L’état d’urgence sanitaire qui s’impose aujourd’hui remet en cause l’exercice des missions liées à la protection des victimes de violences au sein du couple, tel qu’il est normalement assuré. Celui-ci est devenu plus complexe, en l’absence de proximité physique entre les personnes, et plus difficilement assuré, en raison de la nécessaire réorganisation du travail de chacun des acteurs du secteur judiciaire ou associatif, en première ligne de celui-ci.

Depuis le début du confinement, tous ces professionnels font évoluer leurs pratiques. Des dispositifs exceptionnels sont mis en œuvre, avec comme mot d’ordre celui de la protection des victimes de violences intrafamiliales, lesquelles, aujourd’hui enfermées au sein de leur foyer se trouvent particulièrement exposées au risque de violence.

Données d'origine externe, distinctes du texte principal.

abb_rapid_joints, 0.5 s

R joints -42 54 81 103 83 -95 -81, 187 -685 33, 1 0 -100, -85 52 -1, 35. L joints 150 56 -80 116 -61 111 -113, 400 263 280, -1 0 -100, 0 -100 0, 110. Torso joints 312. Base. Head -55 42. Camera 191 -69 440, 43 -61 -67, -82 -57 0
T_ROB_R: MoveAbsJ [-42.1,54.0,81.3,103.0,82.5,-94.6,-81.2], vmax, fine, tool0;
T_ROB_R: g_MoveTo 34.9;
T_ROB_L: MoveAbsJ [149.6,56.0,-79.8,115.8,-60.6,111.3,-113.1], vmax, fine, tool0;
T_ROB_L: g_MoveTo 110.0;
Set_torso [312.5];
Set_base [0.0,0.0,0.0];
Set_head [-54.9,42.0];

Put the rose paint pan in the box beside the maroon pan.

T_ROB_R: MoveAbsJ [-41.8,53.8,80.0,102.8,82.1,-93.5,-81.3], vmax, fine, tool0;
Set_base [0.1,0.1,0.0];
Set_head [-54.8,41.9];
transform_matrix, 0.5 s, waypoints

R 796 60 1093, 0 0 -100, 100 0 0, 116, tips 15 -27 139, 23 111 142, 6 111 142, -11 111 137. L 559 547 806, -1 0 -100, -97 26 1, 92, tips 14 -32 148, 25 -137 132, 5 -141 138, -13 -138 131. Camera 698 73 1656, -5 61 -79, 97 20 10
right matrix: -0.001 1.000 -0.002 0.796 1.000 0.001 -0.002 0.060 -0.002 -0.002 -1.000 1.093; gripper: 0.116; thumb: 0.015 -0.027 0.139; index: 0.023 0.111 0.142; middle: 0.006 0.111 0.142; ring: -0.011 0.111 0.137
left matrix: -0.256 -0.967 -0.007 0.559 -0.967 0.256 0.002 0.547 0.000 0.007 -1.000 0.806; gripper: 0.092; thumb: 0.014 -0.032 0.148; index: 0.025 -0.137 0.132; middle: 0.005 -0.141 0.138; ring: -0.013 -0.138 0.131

L’ensemble des acteurs judiciaires et associatifs ont construit, et construisent, au fil des jours, des réponses très concrètes aux questions induites par l’état de crise sanitaire.

La plate- forme d’éviction des conjoints violents

Mis en place depuis le 6 avril 2020, ce dispositif exceptionnel et temporaire a d’ores et déjà permis l’hébergement d’urgence de 41 personnes à l’encontre desquelles une mesure d’éviction était prononcée.

Financée par le secrétariat d’Etat à l’égalité femmes/hommes, cette plate-forme d’orientation consacrée à l’éviction du conjoint violent, gérée par le groupe SOS Solidarités, s’est montrée très réactive. Le temps de recherche moyen d’un hébergement n’a été que de quelques heures – le plus souvent entre deux et quatre.

Elle peut être saisie par mail eviction@groupe-sos.org , soit directement par le procureur de la République, soit par l’association ou le service pénitentiaire d’insertion et de probation (SPIP) en charge des enquêtes sociales rapides en cas de défèrement, soit par le juge aux affaires familiales, après prononcé d’une ordonnance de protection.

L’orientation donnée par la plate-forme est coordonnée avec les directrices régionales et les directeurs régionaux à l’égalité femmes/hommes, les associations spécialisées dans le suivi des personnes placées sous- main de justice et les professionnels du soin, en charge de celles-ci - Citoyens justice et la FNACAV. Ainsi donc le contrôle et le suivi du conjoint faisant l’objet de la mesure d’éviction sont immédiatement déclenchés.

Le cas échéant, un téléphone grave danger peut être attribué à la victime.

La continuité de l’offre de formation continue des magistrats pour mieux lutter contre les violences au sein du couple

Si le confinement empêche l’organisation de formations continues délocalisées et pluridisciplinaires, lancées dès la fin du Grenelle par l’Ecole nationale de la magistrature, et rencontrant toutes un grand succès, l’offre de formation des magistrats sur le sujet très spécifique des violences au sein du couple n’est pas interrompue.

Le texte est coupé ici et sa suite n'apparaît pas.